Andrew Barto retires - celebratory workshop held in July

August 05, 2012

Professor Sridhar Mahadevan and alum Satinder Singh (Ph.D. '94; Professor at the University of Michigan) organized a Celebratory Workshop for Andrew Barto's Research in Reinforcement Learning. The event was held in the department on July 6-7, 2012. A number of internationally renowned researchers from AI, ML, cognitive science, psychology, neuroscience and engineering attended the workshop. More details on the Celebration.

Andrew Barto retires

Professor Andrew Barto retired in July 2012, after spending over three decades in the Department of Computer Science at the University of Massachusetts Amherst. He joined the department in 1977 as a Postdoctoral Research Associate, became an Associate Professor in 1982, and Professor in 1991. He served as Department Chair from 2007 to 2011. Although retired, Barto will continue to pursue his research as an Emeritus Professor.

Throughout his tenure in our department, Barto maintained a highly visible and productive research career, for which he has received many accolades. His primary research contributions are in the field of machine learning, in particular in reinforcement learning, a framework inspired from its study in biology and psychology. "Few researchers are gifted enough, indeed lucky enough, to have inspired the study of a new interdisciplinary research area. Through his leadership, the field of reinforcement learning blossomed into a major area of research, not only within computer science, artificial intelligence, and machine learning, but also within numerous other disciplines, from dynamic programming and operations research, and neuroscience, to robotics," says Professor Sridhar Mahadevan, Co-Director, with Barto, of the Autonomous Learning Laboratory (ALL).

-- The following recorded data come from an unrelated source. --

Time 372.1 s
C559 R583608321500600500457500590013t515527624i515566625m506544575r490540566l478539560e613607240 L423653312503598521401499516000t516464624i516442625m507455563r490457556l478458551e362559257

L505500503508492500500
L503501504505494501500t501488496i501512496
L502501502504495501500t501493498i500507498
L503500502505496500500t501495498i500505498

To celebrate his research career, a workshop was held recently in the department that attracted researchers from a wide spectrum of research fields, attesting to the interdisciplinary impact of Barto's research.

A fundamental contribution of Barto - developed in conjunction with his then graduate student Richard Sutton (Ph.D. '84; Professor and iCore Chair at the Department of Computing Science at the University of Alberta) - is an algorithmic framework for solving sequential prediction problems called temporal-difference learning, or TD-learning as it is widely known. "TD is remarkable not only due to its power at solving incredibly large stochastic sequential decision problems, but also due to emerging evidence linking the TD framework to reward learning in the mammalian brain," notes Mahadevan. A researcher at IBM Watson Laboratories in 1992 showed that TD was able to learn to solve the difficult game of backgammon to a level comparable with the best human champions. This feat was notable since backgammon has around 1020 states, precluding any brute force method for solving it. Backgammon is also a stochastic game, since at each turn, moves are made using dice rolls. Later work demonstrated the utility of TD in a wide variety of real-world applications, from scheduling missions on the space shuttle, and controlling a team of elevators in a high-rise building, to routing calls on a cellphone.

Even more remarkable, growing experimental evidence in neuroscience shows that TD plays a fundamental role in the brain, providing a mechanism for learning from rewards through the neurotransmitter dopamine. TD may perhaps be the first machine-learning algorithm for which we have evidence of its neural implementation in the brain.

"Andy is a highly popular teacher and advisor, and the success of his many Ph.D. graduates is a tribute to his mentoring skills," adds Mahadevan. Two of Barto's former Ph.D. students, Satinder Singh ('94; Professor at the University of Michigan) and Sutton, have received AAAI Fellowships, a premier international recognition of excellence in artificial intelligence research.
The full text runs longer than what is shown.